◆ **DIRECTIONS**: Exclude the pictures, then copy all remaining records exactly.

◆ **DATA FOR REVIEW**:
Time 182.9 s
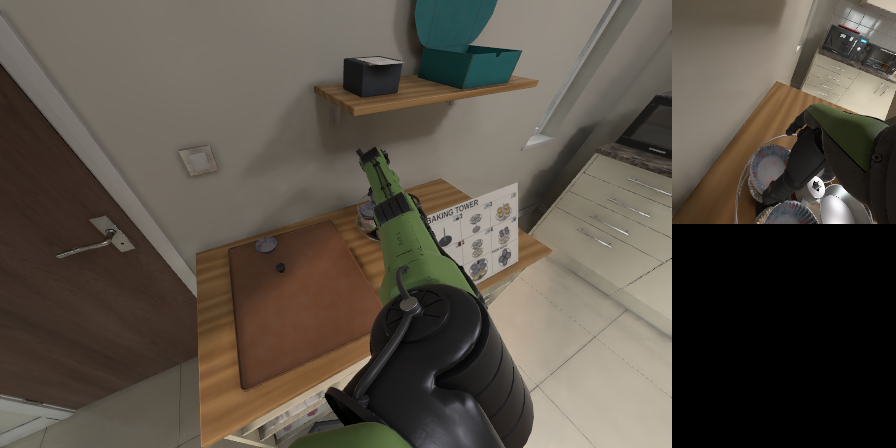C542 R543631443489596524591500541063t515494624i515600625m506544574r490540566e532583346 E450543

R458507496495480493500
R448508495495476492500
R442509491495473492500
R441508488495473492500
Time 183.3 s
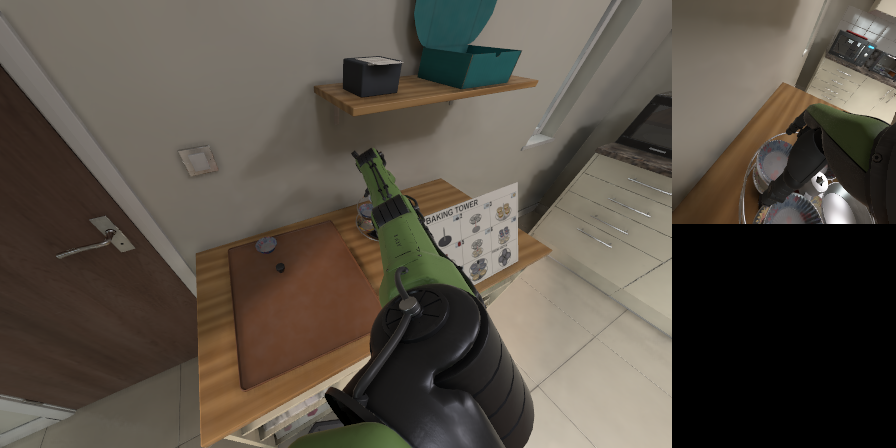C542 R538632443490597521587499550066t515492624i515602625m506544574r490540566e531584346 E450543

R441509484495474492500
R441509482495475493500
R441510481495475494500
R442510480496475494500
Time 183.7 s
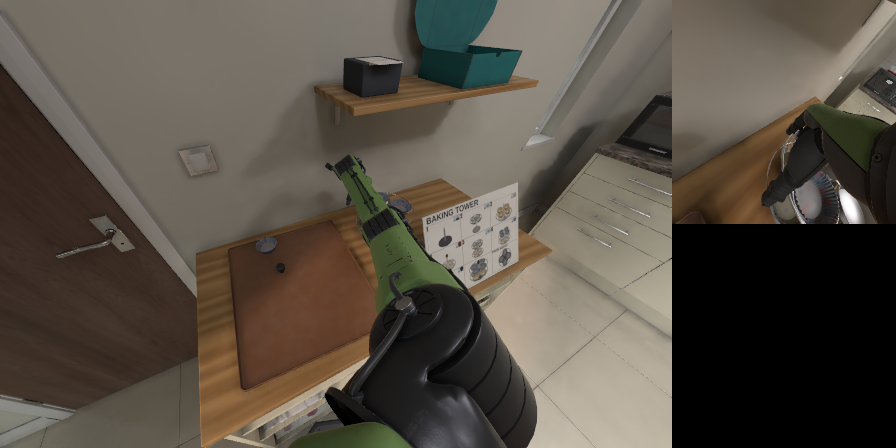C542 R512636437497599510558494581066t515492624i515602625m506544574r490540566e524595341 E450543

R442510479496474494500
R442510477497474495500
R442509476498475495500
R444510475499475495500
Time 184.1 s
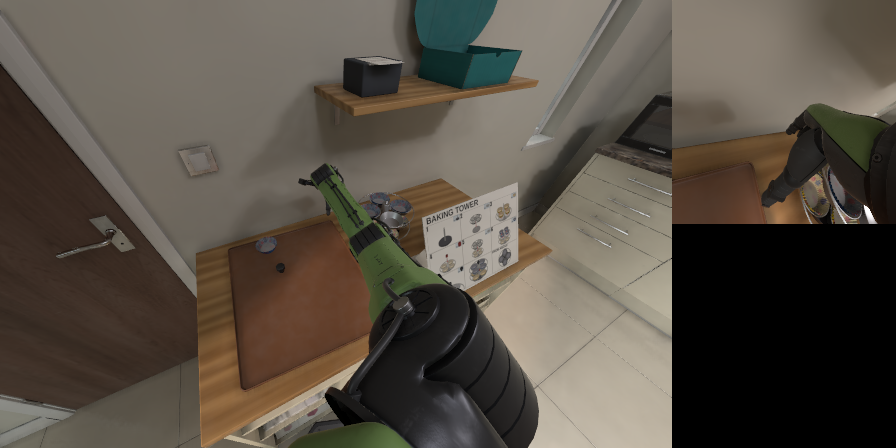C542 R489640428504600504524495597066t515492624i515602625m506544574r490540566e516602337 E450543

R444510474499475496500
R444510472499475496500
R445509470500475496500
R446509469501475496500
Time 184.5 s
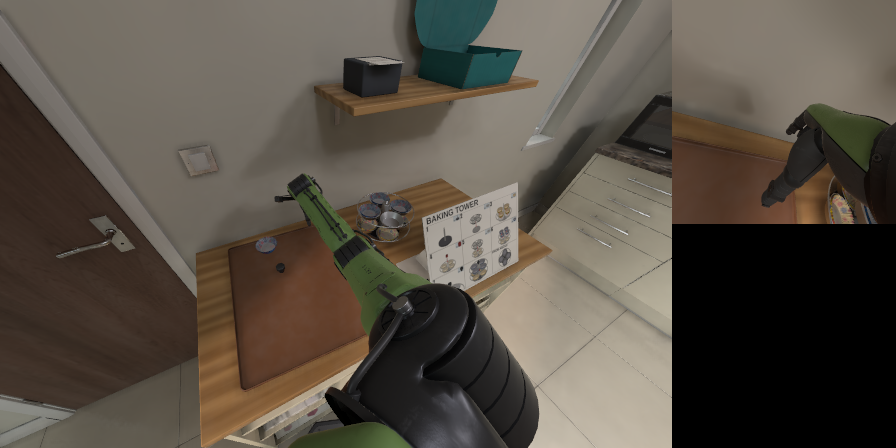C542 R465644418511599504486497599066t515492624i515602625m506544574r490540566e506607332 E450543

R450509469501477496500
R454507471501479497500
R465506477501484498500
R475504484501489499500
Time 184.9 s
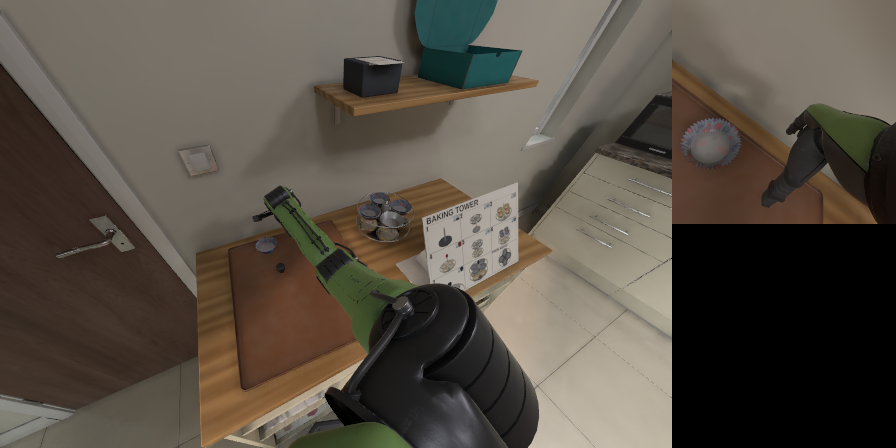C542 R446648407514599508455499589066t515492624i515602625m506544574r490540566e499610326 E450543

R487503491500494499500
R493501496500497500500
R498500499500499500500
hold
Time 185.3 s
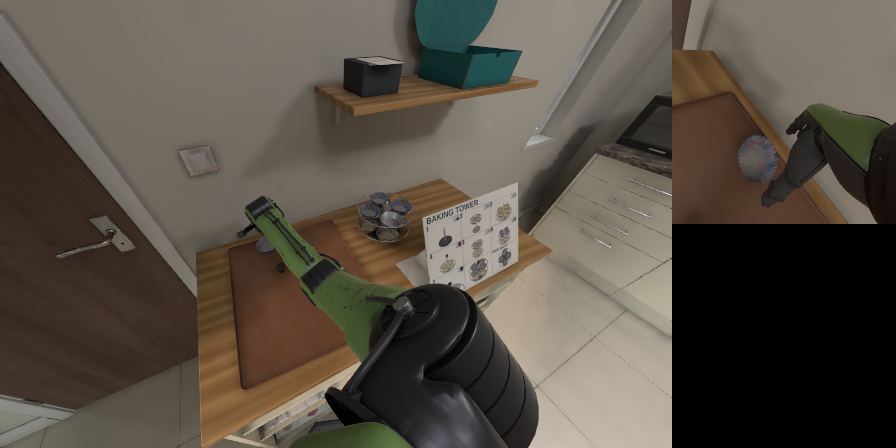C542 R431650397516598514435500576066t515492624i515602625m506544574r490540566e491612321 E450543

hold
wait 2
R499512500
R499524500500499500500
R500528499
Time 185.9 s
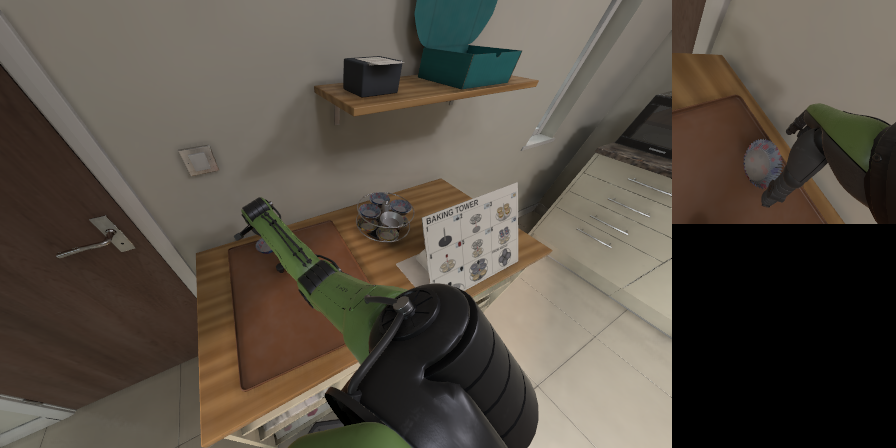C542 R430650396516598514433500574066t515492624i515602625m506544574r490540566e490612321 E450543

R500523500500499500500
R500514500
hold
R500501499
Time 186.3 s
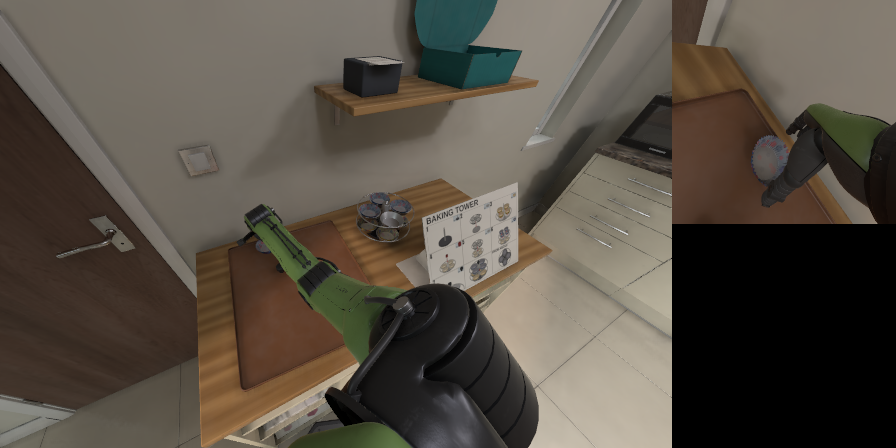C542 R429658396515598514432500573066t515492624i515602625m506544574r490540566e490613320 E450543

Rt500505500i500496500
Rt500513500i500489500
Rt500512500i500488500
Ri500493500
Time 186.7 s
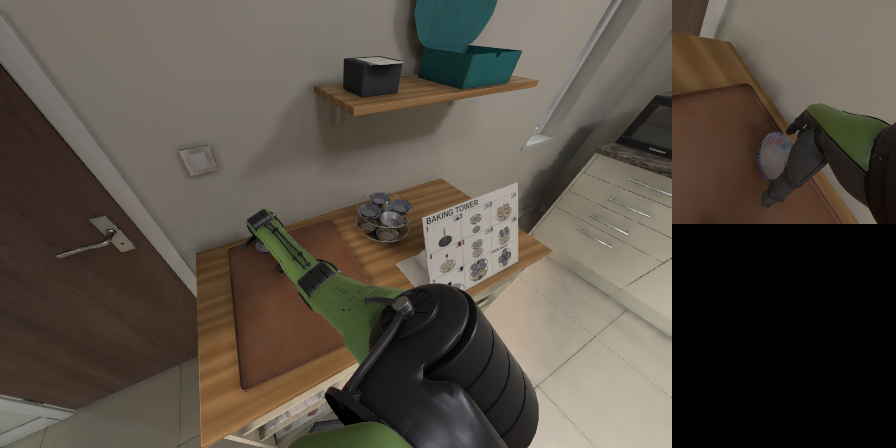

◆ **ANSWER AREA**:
Time 182.9 s
C542 R543631443489596524591500541063t515494624i515600625m506544574r490540566e532583346 E450543

R458507496495480493500
R448508495495476492500
R442509491495473492500
R441508488495473492500
Time 183.3 s
C542 R538632443490597521587499550066t515492624i515602625m506544574r490540566e531584346 E450543

R441509484495474492500
R441509482495475493500
R441510481495475494500
R442510480496475494500
Time 183.7 s
C542 R512636437497599510558494581066t515492624i515602625m506544574r490540566e524595341 E450543

R442510479496474494500
R442510477497474495500
R442509476498475495500
R444510475499475495500
Time 184.1 s
C542 R489640428504600504524495597066t515492624i515602625m506544574r490540566e516602337 E450543

R444510474499475496500
R444510472499475496500
R445509470500475496500
R446509469501475496500
Time 184.5 s
C542 R465644418511599504486497599066t515492624i515602625m506544574r490540566e506607332 E450543

R450509469501477496500
R454507471501479497500
R465506477501484498500
R475504484501489499500
Time 184.9 s
C542 R446648407514599508455499589066t515492624i515602625m506544574r490540566e499610326 E450543

R487503491500494499500
R493501496500497500500
R498500499500499500500
hold
Time 185.3 s
C542 R431650397516598514435500576066t515492624i515602625m506544574r490540566e491612321 E450543

hold
wait 2
R499512500
R499524500500499500500
R500528499
Time 185.9 s
C542 R430650396516598514433500574066t515492624i515602625m506544574r490540566e490612321 E450543

R500523500500499500500
R500514500
hold
R500501499
Time 186.3 s
C542 R429658396515598514432500573066t515492624i515602625m506544574r490540566e490613320 E450543

Rt500505500i500496500
Rt500513500i500489500
Rt500512500i500488500
Ri500493500
Time 186.7 s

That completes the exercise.